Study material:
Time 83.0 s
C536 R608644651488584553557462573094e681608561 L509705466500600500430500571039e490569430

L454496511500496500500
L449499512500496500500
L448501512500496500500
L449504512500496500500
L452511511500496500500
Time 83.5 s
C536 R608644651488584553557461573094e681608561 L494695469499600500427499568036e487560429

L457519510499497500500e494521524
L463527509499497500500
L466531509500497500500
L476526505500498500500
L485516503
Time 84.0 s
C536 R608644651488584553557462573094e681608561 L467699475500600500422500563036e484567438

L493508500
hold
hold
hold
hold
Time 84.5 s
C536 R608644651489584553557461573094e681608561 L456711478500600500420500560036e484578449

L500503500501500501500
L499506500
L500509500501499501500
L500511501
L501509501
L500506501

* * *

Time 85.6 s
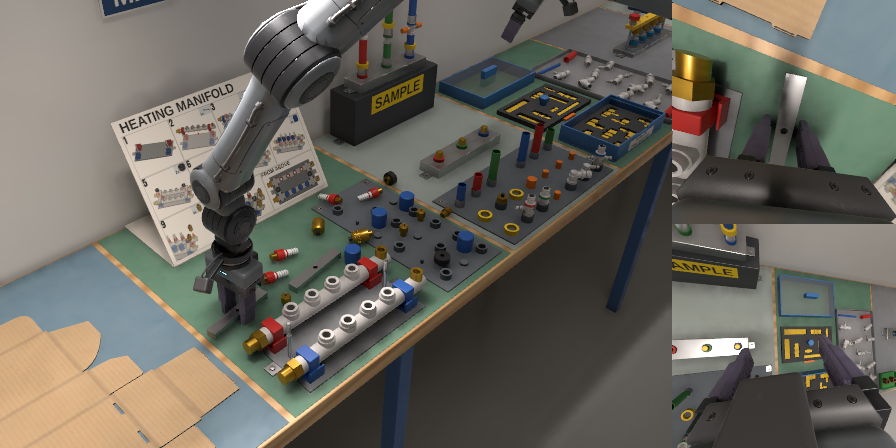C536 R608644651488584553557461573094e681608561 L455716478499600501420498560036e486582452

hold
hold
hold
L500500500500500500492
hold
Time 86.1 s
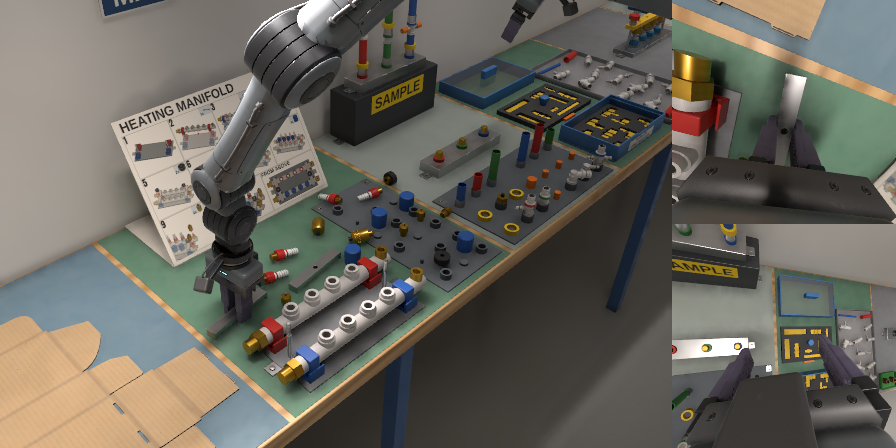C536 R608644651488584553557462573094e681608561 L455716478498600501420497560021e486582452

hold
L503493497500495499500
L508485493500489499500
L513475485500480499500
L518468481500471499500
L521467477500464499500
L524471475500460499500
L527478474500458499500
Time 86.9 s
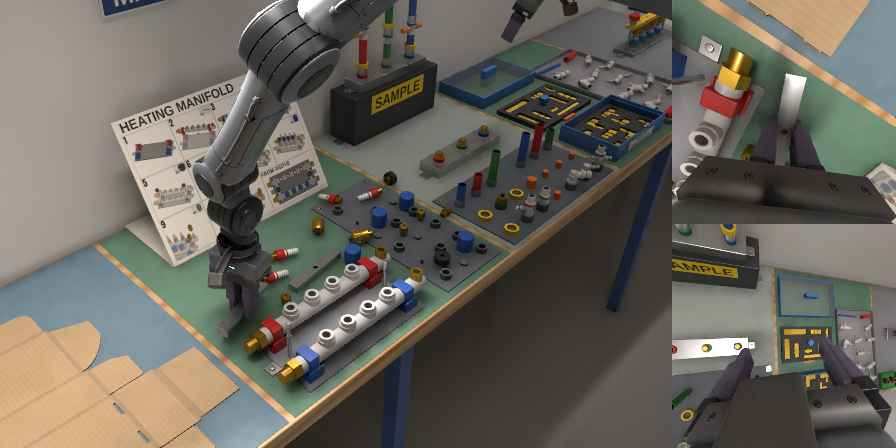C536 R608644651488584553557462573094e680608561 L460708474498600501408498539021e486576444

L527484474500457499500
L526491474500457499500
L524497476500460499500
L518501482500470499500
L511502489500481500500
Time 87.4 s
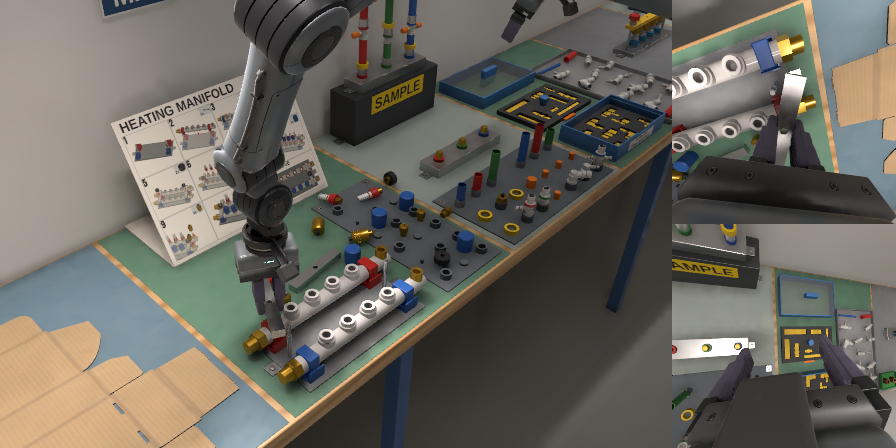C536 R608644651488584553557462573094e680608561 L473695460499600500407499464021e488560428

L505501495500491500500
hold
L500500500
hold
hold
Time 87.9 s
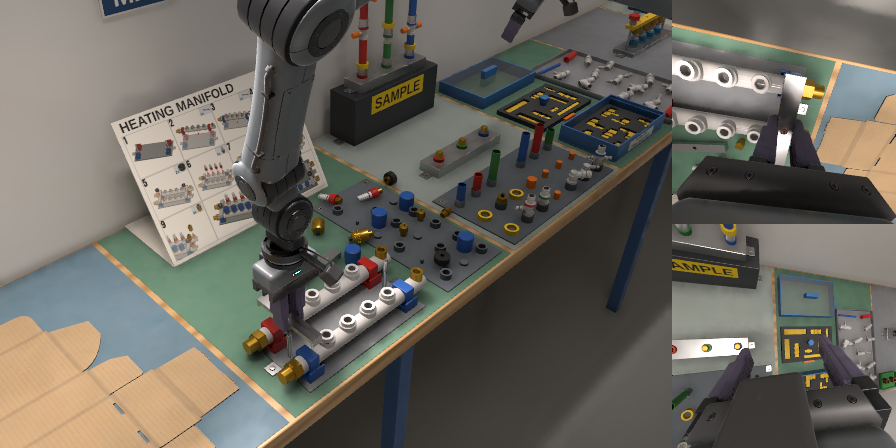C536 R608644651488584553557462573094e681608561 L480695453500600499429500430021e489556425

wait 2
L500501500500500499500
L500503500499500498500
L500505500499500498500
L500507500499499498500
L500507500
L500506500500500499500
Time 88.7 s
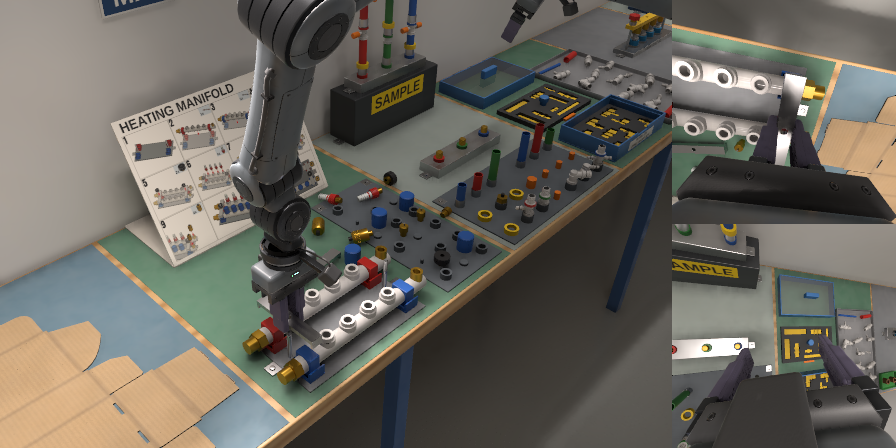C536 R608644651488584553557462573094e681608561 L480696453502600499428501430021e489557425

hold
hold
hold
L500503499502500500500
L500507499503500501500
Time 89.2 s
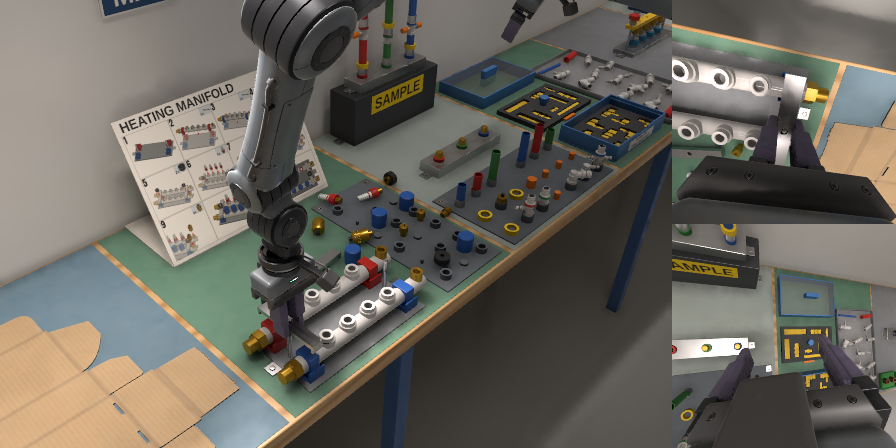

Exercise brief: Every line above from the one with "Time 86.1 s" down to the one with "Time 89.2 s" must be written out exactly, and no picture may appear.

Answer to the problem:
Time 86.1 s
C536 R608644651488584553557462573094e681608561 L455716478498600501420497560021e486582452

hold
L503493497500495499500
L508485493500489499500
L513475485500480499500
L518468481500471499500
L521467477500464499500
L524471475500460499500
L527478474500458499500
Time 86.9 s
C536 R608644651488584553557462573094e680608561 L460708474498600501408498539021e486576444

L527484474500457499500
L526491474500457499500
L524497476500460499500
L518501482500470499500
L511502489500481500500
Time 87.4 s
C536 R608644651488584553557462573094e680608561 L473695460499600500407499464021e488560428

L505501495500491500500
hold
L500500500
hold
hold
Time 87.9 s
C536 R608644651488584553557462573094e681608561 L480695453500600499429500430021e489556425

wait 2
L500501500500500499500
L500503500499500498500
L500505500499500498500
L500507500499499498500
L500507500
L500506500500500499500
Time 88.7 s
C536 R608644651488584553557462573094e681608561 L480696453502600499428501430021e489557425

hold
hold
hold
L500503499502500500500
L500507499503500501500
Time 89.2 s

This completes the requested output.